MULTIPHYSICS MODELLING OF CASTING PROCESSES

In both shape- and continuous-casting processes, a mold is filled with liquid metal that begins to cool, solidify, and to generate stress as it does so.¹ The problem, especially in shape casting, is that as the metal cools and solidifies, it shrinks from the mold, which affects the cooling rate of the cast. In an attempt to model such behavior, the authors and their collaborators have developed a series of numerical algorithms and procedures, based upon FV methods, but using unstructured meshes (FV-UM) and software technologies to model all the above phenomena and their interactions.^2-6 The code arising from this work, PHYSICA,⁷ has been employed in the analysis of a range of casting problems.

Figure 1. The photograph shows the "tree" casting experiment performed at NGL. The mold is rotated mechanically during the filling stage in the so-called Durville process. The model represents the casting and mold separately in order to compute thermal and stress interactions correctly.		Animation 1. Filling of a complex casting by rotation with the Durville process. Simulated using the SEA algorithm in PHYSICA.		Figure 2. The predicted and experimental miss-run of the thinnest "branch".

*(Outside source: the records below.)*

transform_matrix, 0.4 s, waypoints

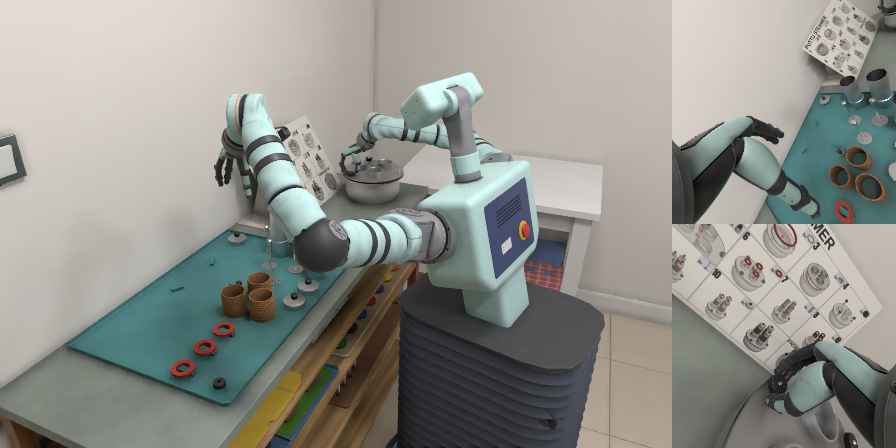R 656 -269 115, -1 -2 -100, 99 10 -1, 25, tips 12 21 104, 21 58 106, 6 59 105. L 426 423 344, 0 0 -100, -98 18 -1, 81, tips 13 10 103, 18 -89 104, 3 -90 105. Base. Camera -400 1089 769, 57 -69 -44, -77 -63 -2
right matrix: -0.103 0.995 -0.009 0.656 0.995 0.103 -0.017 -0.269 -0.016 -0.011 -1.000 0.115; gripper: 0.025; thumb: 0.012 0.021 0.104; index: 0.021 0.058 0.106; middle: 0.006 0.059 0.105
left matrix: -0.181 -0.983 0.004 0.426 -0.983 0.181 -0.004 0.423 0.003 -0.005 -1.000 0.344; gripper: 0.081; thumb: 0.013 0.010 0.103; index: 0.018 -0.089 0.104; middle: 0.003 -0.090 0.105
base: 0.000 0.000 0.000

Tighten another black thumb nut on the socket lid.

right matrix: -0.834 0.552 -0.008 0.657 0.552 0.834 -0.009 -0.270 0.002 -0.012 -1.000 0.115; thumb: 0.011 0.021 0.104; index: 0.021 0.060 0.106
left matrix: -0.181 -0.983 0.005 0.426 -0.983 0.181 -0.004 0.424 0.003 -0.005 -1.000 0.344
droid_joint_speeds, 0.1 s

One example of shape casting is shown in Figure 1. In the Durville casting process,¹ a vessel of hot metal is slowly poured into a mold by rotation. The controlled filling rate leads to a consistent quality in the cast component. In this example, the cast shape is a simple tree-like geometry, designed to show a range of defects during the casting process. The simulation involves the simultaneous solution of free-surface turbulent flow, heat transfer, solidification phase change, and non-linear solid mechanics.

Animation 2. The development of thermal stress during cooling and cast distortion (magnified for viewing).		Figure 3. A schematic of the DC casting process.

A detailed description of this simulation appears in Reference 8. A mesh of some 58K nodes and 75K elements was used requiring ~400 time steps.

Animation 1 shows the simulation of the mold-filling process. Here, free-surface flow, heat transfer, and solidification phase change are all active and so modeled. The smallest leaves at the bottom of the tree are the thinnest and are subject to miss-runs, a result of the liquid metal solidifying before it completely fills the mold space. The simulation can predict this highly complex behavior reasonably well, as shown in Figure 2 . The dynamic deformation behavior of the metal component is shown in Animation 2, which demonstrates how both the thermal stress and deformation develop during solidification.

This procedure has also been applied to the analysis of a range of other casting processes, including direct chill (DC) casting of aluminum. In DC casting, a block of metal is grown from a mold supported by a moving bottom block, while liquid metal is continually poured into the sump. The schematic of the process is shown in Figure 3; the process is modeled as a full three-dimensional (3-D) geometry. Figure 4 shows a plot of the liquid fraction distribution indicating 3-D effects. Figure 5 shows the thermal distribution, liquid-metal velocity field, and effective stress contours of solidified metal, all in a cross-section. Animation 3 shows the dynamic growth of the ingot and the development of the velocity field of the liquid metal.

Figure 4. Side and end views showing contours of liquid volume fraction.		Figure 5. The velocity, thermal stress, and temperature fields in the ingot computed simultaneously. The small gap developing between the ingot and the withdrawing base has an effect on heat transfer as seen to be the contour discontinuously in the temperature plot.

Animation 3. Direct-Chill casting of an aluminum ingot.		Animation 4. The magnetic levitation melting of a metal droplet under gravity.		Animation 5. The cold-crucible melting process for reactive metals.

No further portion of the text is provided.